Dashboard and application portal were temporarily inaccessible for some users
Incident Report for Svix
Postmortem

Chain of events

  1. At 11:51pm UTC a new deployment changed the certificate to include the wrong CNAMEs.
  2. The team discovered it at 11:52pm UTC.
  3. Found the cause and prepared a fix at 11:57pm UTC
  4. Issue resolved (TLS certificate propagated) at 12:07am UTC.

What went wrong

  1. A change for an upcoming big feature inadvertently changed the certificates used by the servers serving our static content (dashboard and app portal).
  2. Since AWS may cache old certificates for short period of time both our automatic and manual tests were served the good (old) certificates and passed.
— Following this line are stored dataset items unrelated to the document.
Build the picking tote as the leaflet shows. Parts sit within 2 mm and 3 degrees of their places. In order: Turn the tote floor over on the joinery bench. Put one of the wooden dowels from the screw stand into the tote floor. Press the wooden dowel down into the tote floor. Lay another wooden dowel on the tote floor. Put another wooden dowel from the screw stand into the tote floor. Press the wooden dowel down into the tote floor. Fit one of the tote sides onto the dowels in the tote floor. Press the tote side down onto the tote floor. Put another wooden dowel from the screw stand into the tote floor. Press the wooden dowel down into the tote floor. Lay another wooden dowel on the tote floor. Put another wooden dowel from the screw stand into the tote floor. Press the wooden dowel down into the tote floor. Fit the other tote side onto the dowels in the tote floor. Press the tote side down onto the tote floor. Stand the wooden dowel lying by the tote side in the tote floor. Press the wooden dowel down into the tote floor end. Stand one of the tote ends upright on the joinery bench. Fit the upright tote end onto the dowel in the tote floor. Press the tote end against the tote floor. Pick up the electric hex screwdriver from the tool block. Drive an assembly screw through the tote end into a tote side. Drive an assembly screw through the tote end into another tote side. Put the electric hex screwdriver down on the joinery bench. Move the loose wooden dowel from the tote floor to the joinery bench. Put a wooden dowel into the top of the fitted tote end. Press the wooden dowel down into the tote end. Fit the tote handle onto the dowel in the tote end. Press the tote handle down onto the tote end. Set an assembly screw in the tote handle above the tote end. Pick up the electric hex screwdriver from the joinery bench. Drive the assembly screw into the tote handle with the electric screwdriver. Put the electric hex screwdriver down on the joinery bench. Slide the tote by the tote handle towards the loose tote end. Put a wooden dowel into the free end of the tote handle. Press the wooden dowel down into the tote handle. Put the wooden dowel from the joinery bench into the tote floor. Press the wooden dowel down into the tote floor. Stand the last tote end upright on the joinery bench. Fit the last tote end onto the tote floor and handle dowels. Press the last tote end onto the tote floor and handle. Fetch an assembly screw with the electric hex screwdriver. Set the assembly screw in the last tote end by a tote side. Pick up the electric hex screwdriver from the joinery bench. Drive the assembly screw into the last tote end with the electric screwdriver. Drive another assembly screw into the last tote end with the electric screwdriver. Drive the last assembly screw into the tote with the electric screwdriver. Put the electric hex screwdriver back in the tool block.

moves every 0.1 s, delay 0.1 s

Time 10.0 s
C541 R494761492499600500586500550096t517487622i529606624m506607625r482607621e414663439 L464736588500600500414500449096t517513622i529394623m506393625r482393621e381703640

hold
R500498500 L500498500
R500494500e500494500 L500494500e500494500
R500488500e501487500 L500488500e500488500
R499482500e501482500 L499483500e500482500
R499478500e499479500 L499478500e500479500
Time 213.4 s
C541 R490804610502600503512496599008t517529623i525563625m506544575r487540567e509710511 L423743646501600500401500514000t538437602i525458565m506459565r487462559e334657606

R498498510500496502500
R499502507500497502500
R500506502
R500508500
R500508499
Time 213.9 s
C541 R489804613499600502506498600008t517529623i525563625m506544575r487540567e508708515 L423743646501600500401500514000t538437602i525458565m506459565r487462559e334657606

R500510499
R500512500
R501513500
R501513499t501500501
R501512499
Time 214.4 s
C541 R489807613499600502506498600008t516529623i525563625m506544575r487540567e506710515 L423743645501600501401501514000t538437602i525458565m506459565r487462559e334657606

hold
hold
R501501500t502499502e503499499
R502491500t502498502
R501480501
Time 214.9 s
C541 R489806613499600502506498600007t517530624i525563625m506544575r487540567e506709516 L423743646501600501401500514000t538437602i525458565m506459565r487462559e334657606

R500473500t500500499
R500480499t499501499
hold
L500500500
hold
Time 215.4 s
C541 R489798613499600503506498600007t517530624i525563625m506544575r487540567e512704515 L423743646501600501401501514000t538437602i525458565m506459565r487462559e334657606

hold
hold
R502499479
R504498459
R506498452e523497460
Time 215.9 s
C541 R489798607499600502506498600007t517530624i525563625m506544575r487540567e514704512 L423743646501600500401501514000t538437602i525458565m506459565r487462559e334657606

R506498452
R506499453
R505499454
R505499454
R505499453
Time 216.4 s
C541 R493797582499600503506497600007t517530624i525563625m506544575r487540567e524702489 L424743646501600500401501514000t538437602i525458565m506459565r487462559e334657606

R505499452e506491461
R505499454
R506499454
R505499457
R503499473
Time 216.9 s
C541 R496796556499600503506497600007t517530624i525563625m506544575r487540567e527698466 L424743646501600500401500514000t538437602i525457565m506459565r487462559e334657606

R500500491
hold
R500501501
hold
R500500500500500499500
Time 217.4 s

This happened both in staging and in production.
  3. We have ongoing monitoring on the API endpoints in both staging and production - but for the dashboard and frontend only in production.

Aftermath

We have yet to conclude our full analysis though will draw our conclusions and put additional safety mechanisms in place to ensure this (and similar incidents) never happen again.

Posted Aug 05, 2021 - 08:56 UTC

Resolved
The dashboard and application portal were temporarily inaccessible for ~15 minutes for some users.
There was a configuration issue that was causing wrong TLS certificates to be used.
Posted Aug 05, 2021 - 00:07 UTC